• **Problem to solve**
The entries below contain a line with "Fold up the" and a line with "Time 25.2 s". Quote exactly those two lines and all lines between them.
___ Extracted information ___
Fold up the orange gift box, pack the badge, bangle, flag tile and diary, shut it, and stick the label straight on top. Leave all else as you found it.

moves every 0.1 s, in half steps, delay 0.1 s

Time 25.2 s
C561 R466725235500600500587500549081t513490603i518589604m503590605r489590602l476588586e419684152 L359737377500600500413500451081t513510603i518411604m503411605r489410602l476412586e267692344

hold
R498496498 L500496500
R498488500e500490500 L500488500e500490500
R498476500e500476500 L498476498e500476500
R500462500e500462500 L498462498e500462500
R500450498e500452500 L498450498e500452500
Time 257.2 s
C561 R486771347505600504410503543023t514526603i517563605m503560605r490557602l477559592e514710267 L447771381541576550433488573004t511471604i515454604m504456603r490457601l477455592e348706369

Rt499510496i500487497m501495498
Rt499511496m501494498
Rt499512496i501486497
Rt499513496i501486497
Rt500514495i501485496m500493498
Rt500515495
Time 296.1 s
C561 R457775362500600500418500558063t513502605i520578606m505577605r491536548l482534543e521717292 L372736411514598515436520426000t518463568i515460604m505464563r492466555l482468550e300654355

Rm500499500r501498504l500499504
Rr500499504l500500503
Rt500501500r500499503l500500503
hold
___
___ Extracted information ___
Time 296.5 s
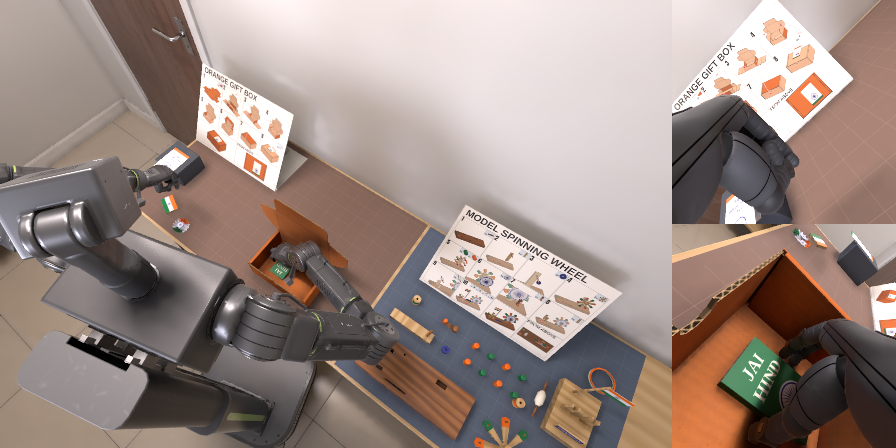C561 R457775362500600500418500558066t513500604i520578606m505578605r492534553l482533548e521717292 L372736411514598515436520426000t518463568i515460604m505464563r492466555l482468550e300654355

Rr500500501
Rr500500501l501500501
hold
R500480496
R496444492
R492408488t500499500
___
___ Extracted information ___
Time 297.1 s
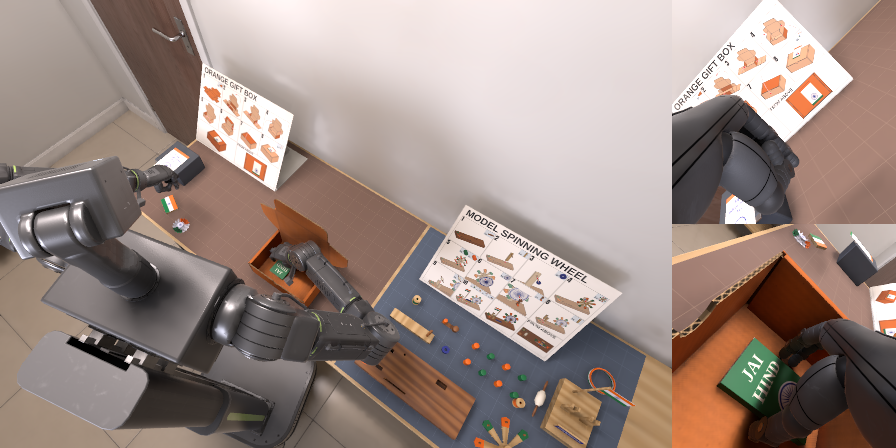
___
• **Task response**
Fold up the orange gift box, pack the badge, bangle, flag tile and diary, shut it, and stick the label straight on top. Leave all else as you found it.

moves every 0.1 s, in half steps, delay 0.1 s

Time 25.2 s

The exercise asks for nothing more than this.